Advocacy lessons from 20 years ago still apply today
The passage of HR 1151 and President Clinton signing the Credit Union Membership Access Act into law 20 years ago may seem like ancient history to some, but the credit union movement wouldn’t be where it is today without those efforts – indeed, it might not exist at all.
Despite the passage of two decades, credit unions today find themselves in a similar position to where they were 20 years ago – fighting for the right to expand their fields of membership. After a legal battle that made it all the way to the Supreme Court in 1998, our movement wound up with new legislation to help keep the industry alive. Without that legislation, tens of millions of Americans would have lost their credit union membership status and today’s financial services landscape would be entirely different.
There have been a lot of arm-chair quarterbacks over the years who say credit unions gave up too much with HR 1151, and that we shouldn’t have let certain regulations and new provisions go into the bill. It’s important to remember, however, that the entire process started with one letter – an attempt to change the wording in a federal statute from “group” to “groups.” Eventually we wound up with a bill several hundred pages long that led to an all-out war between credit unions and bankers. The bankers were able to have some regulations imposed on us that we would have preferred not to have, but they only won the battle. We won the war.
We wouldn’t have won, however, had we not had advocates on our side. For one thing, we had a young hot shot lawyer from the firm of Hogan & Hartson named John Roberts – you may have heard of him. But we also had a host of lawmakers who were willing to stand up and fight for the right to increase access to affordable financial services – advocates like Newt Gingrich, Paul Kanjorski and Steve LaTourette.

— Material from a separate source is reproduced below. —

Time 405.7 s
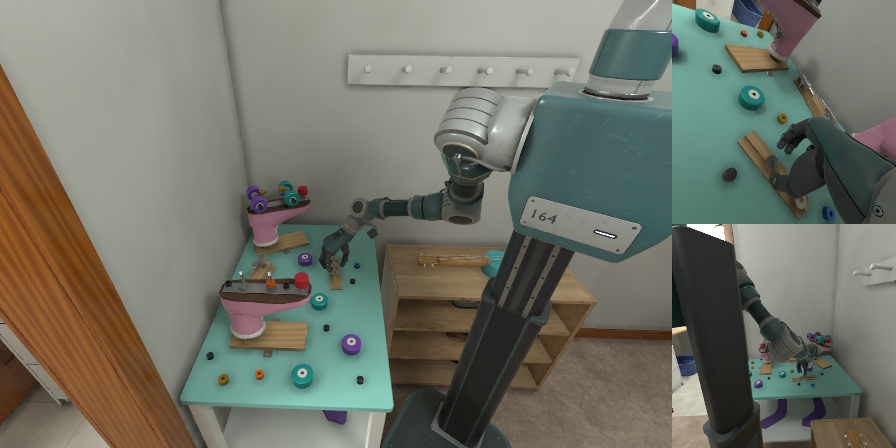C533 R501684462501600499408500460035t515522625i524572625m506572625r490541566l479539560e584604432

Most importantly, however, we had the support of credit union members from across the country. State credit union leagues and trade associations were willing to put aside their differences and mobilize credit union members from all 50 states for a rally that drew thousands of CU supporters to Washington DC.
We did it once and we can do it again.
Twenty years may seem like a long time, but there are a great many similarities between today and 1998. Back then we had a polarizing president embroiled in a scandal while Congress was at loggerheads with talk of impeachment. Sound familiar?
Yet despite all that, the credit union cause resonated with legislators because we remained bipartisan and stuck to the message that our industry could provide better financial services for all Americans. That’s the lesson we need today. Many leaders across our industry have become increasingly partisan – even if they haven’t intended to – because the country as a whole is so divided. Our movement can be most successful when we keep our personal politics to ourselves and work on both sides of the aisle.
We’re going to need that spirit of bipartisanship if we hope to make headway in the fights looming in 2019 and beyond. I’m convinced the 2018 midterms were absolutely the beginning of the next round for credit unions. This country and Congress are going to be searching high and low for revenue during the next several years because the national deficit is so high. And I’m convinced there will be more major efforts to tax credit unions. Believe me, the bankers aren’t going to let that go at a time when Congress is looking for revenue.
Partisanship is at a peak now, as it was 20 years ago during the Credit Union Campaign for Consumer Choice. But if we don’t put political positioning aside and focus on what matters to American consumers, we may not have the same success we enjoyed two decades ago.
Dan Mica is a principal at the DMA Group and was CEO of the Credit Union National Association in 1998 when the Credit Union Membership Access Act was signed into law.